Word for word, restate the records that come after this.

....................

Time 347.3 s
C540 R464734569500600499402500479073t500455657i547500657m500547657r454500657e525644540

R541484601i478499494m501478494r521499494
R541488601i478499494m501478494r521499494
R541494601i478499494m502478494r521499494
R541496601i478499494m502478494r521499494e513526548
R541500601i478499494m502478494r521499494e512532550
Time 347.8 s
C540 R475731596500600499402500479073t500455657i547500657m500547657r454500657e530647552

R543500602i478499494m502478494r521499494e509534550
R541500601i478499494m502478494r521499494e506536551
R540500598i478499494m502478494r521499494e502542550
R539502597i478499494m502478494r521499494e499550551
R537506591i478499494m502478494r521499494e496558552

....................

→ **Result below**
Time 347.3 s
C540 R464734569500600499402500479073t500455657i547500657m500547657r454500657e525644540

R541484601i478499494m501478494r521499494
R541488601i478499494m501478494r521499494
R541494601i478499494m502478494r521499494
R541496601i478499494m502478494r521499494e513526548
R541500601i478499494m502478494r521499494e512532550
Time 347.8 s
C540 R475731596500600499402500479073t500455657i547500657m500547657r454500657e530647552

R543500602i478499494m502478494r521499494e509534550
R541500601i478499494m502478494r521499494e506536551
R540500598i478499494m502478494r521499494e502542550
R539502597i478499494m502478494r521499494e499550551
R537506591i478499494m502478494r521499494e496558552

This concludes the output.